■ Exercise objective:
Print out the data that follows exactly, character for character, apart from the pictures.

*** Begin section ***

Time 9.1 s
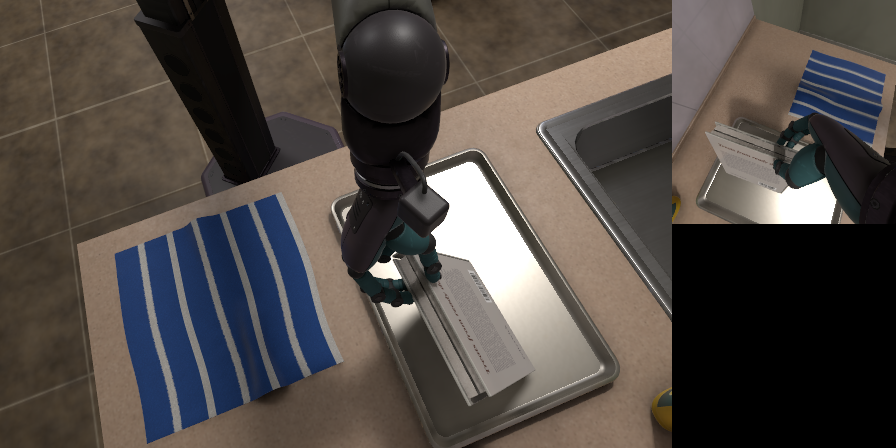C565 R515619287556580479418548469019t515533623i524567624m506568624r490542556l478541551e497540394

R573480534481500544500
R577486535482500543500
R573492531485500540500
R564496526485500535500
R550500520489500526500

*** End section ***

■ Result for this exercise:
Time 9.1 s
C565 R515619287556580479418548469019t515533623i524567624m506568624r490542556l478541551e497540394

R573480534481500544500
R577486535482500543500
R573492531485500540500
R564496526485500535500
R550500520489500526500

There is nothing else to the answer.